International arrivals dropped significantly and reached its 60-year low in May 2020. Thus, bringing the projected net migration near to zero.
The consumer price index during the June 2020 quarter slipped 0.5% after the rise of 0.8% in March 2020. Hence, the annual inflation rate slowed to 1.5%. The fall in the CPI was driven by the lower petrol and accommodation prices.
In June, the housing prices improved by 1% to be up 8.6% from a year before. The sales volumes are currently back to that level which existed before the pandemic. Pent-up demand, lower inventory levels, improving monetary conditions, and elimination of LVR restrictions have aided the housing market recover.
The government also reported that spending in 5 out of 8 industries increased in June 2020.
- Electronic card spending improved 4.2% in June 2020 as compared to the previous corresponding period.
- Spending for durable grew up by 24.2%.
- Consumable spending increased by 10.5%.

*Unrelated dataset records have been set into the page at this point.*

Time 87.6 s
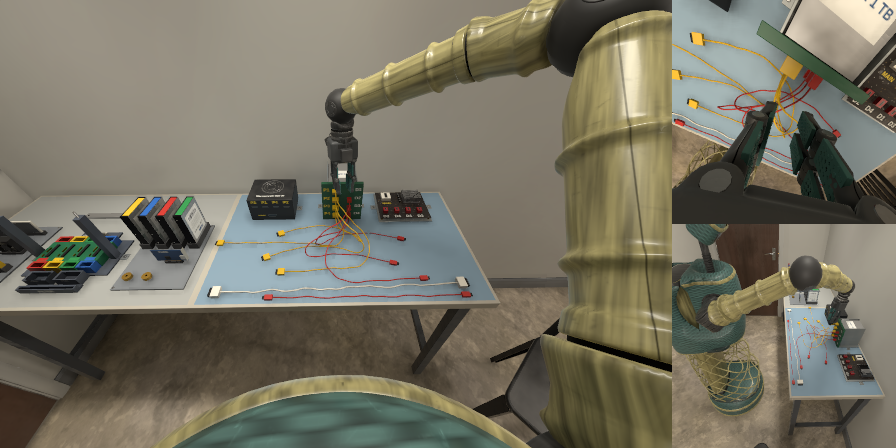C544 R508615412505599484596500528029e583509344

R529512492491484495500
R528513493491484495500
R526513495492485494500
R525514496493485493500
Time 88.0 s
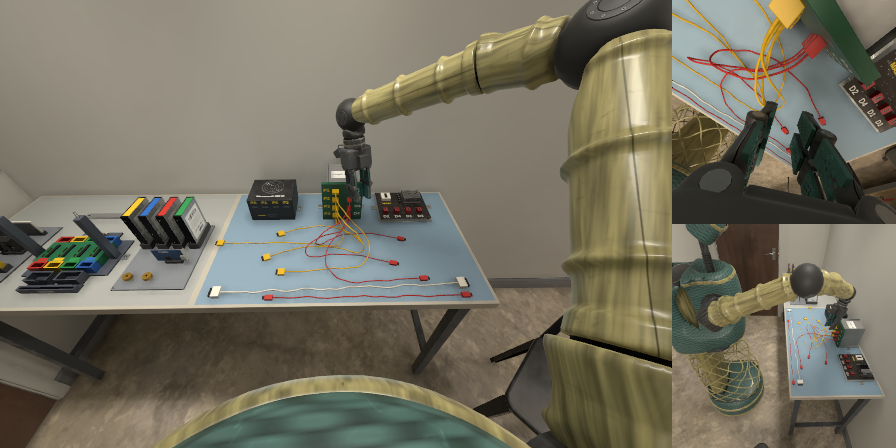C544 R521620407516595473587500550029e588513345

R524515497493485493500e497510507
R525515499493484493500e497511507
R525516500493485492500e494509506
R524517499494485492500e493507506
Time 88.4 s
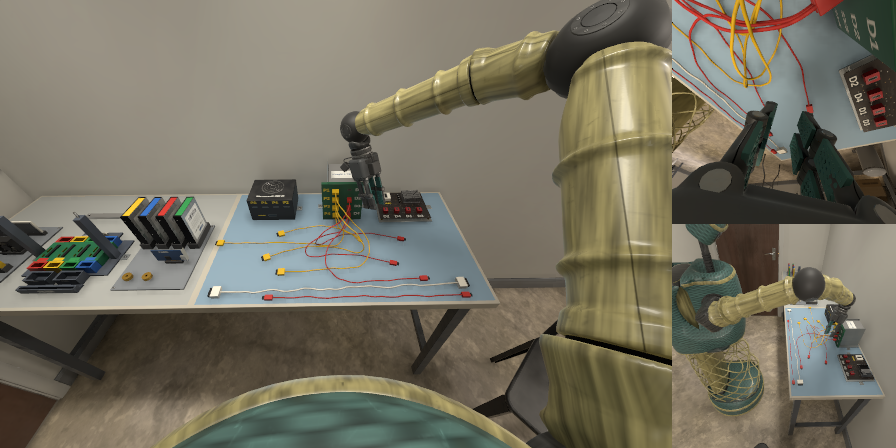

- Other factors influencing the increase in the expenses were pent-up demand from lockdown, changing consumer behaviour towards electronic transaction instead of cash.
A Glance at the quarterly and monthly indicators of the economy:
As on 22 July 2020, NZ$1 is equivalent to US$0.66.
The stock market always takes cues from a relative standpoint, given the current economic situations across the world, New Zealand is hands down in a better footing. The future outcome would definitely depend on how well the country can leverage on the head start that it has witnessed in tackling the COVID-19 pandemic, and the stock market participants are closely watching every move the government and its people are making.